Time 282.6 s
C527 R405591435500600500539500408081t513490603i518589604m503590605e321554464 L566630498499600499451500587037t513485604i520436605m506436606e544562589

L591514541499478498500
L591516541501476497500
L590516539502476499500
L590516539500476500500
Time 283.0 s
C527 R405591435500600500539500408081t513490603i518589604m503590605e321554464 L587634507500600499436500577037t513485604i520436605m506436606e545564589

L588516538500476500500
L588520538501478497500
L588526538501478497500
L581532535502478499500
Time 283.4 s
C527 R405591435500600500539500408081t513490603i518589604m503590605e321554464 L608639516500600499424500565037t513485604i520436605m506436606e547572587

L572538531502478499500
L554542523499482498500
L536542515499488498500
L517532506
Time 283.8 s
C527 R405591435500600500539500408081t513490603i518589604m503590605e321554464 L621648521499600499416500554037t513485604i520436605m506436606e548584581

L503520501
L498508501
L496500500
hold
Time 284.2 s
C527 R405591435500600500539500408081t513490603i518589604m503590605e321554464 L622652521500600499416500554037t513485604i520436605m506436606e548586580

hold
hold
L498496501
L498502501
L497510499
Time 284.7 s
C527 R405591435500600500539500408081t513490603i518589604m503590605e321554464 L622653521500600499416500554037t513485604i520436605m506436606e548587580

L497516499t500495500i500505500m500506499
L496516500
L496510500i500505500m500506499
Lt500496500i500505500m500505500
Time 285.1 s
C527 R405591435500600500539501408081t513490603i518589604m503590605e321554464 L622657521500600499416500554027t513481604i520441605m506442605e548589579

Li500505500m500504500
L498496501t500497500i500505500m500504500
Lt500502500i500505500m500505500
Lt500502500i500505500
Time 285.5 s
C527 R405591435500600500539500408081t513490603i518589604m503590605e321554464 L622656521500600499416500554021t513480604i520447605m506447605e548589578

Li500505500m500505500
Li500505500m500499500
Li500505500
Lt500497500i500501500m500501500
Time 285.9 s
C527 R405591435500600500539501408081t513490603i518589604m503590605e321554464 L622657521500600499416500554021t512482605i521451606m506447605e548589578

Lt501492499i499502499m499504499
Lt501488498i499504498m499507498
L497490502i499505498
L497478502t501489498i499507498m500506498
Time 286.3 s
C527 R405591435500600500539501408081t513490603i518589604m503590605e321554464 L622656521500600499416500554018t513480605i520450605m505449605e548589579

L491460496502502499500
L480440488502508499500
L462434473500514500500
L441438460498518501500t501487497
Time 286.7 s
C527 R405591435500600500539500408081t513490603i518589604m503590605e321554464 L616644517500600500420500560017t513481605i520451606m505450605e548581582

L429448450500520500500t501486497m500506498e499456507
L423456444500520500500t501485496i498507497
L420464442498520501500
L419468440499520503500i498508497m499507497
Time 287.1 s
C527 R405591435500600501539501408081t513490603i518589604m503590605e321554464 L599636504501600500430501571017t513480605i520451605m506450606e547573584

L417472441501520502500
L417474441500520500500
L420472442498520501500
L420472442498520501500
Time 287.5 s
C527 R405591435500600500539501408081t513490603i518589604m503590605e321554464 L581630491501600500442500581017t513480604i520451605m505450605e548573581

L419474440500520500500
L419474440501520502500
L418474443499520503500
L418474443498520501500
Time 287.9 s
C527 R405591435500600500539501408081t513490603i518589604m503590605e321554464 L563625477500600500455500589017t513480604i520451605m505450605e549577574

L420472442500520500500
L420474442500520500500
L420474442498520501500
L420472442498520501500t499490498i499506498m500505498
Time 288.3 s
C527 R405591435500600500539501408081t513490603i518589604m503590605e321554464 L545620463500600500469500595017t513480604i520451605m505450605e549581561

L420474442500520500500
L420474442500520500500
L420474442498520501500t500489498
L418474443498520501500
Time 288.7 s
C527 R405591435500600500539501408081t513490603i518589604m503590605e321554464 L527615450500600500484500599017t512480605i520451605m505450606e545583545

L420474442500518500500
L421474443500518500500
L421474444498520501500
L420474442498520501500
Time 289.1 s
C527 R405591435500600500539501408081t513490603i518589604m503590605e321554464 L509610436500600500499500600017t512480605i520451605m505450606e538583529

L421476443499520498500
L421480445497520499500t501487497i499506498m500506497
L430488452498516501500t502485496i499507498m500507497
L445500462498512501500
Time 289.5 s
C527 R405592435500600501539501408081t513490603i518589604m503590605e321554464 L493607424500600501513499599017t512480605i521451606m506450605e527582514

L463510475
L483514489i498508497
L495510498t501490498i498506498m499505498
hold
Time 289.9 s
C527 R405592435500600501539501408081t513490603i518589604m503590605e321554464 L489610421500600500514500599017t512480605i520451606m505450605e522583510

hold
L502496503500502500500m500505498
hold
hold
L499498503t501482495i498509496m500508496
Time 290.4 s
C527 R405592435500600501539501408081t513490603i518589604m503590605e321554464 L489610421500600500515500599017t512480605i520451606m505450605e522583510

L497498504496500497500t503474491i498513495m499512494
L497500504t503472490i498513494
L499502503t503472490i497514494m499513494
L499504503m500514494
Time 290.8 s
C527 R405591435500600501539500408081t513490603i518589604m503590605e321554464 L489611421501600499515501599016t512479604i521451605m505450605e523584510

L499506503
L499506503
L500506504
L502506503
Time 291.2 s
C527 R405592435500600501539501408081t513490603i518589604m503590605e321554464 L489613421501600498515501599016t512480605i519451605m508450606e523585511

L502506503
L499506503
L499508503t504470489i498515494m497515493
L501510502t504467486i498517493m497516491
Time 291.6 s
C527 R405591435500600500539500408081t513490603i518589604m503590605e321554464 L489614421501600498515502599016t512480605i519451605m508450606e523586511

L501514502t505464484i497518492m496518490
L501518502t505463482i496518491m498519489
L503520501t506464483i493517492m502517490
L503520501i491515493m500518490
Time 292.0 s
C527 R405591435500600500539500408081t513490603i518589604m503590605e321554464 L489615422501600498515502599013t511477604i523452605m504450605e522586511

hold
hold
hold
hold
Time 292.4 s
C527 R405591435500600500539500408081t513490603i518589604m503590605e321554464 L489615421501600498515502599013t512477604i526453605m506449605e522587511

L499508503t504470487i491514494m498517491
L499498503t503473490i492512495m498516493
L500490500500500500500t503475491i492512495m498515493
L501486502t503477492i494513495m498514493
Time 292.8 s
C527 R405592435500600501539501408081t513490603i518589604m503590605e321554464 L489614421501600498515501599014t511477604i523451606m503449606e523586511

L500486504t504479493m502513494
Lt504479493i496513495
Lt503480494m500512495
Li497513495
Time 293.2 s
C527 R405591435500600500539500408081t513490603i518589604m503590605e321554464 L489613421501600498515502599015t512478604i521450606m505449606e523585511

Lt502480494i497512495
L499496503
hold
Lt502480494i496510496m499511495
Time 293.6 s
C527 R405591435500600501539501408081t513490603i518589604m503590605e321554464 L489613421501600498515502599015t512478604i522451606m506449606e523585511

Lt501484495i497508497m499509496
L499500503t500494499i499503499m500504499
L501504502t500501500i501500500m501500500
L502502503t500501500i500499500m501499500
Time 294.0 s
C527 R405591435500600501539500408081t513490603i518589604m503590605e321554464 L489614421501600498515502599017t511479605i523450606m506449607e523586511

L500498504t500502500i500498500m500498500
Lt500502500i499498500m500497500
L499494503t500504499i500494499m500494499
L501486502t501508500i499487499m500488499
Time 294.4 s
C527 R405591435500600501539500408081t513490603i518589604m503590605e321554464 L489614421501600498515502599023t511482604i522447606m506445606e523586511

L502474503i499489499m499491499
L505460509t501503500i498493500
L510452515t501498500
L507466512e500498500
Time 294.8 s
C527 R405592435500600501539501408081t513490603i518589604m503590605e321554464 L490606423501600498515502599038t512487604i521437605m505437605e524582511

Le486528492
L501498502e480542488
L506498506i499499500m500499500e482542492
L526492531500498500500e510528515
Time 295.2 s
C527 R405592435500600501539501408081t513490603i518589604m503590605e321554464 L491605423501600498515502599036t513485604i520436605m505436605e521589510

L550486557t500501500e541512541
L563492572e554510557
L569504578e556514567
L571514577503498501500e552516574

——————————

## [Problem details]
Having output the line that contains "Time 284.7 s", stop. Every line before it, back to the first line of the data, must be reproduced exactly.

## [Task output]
Time 282.6 s
C527 R405591435500600500539500408081t513490603i518589604m503590605e321554464 L566630498499600499451500587037t513485604i520436605m506436606e544562589

L591514541499478498500
L591516541501476497500
L590516539502476499500
L590516539500476500500
Time 283.0 s
C527 R405591435500600500539500408081t513490603i518589604m503590605e321554464 L587634507500600499436500577037t513485604i520436605m506436606e545564589

L588516538500476500500
L588520538501478497500
L588526538501478497500
L581532535502478499500
Time 283.4 s
C527 R405591435500600500539500408081t513490603i518589604m503590605e321554464 L608639516500600499424500565037t513485604i520436605m506436606e547572587

L572538531502478499500
L554542523499482498500
L536542515499488498500
L517532506
Time 283.8 s
C527 R405591435500600500539500408081t513490603i518589604m503590605e321554464 L621648521499600499416500554037t513485604i520436605m506436606e548584581

L503520501
L498508501
L496500500
hold
Time 284.2 s
C527 R405591435500600500539500408081t513490603i518589604m503590605e321554464 L622652521500600499416500554037t513485604i520436605m506436606e548586580

hold
hold
L498496501
L498502501
L497510499
Time 284.7 s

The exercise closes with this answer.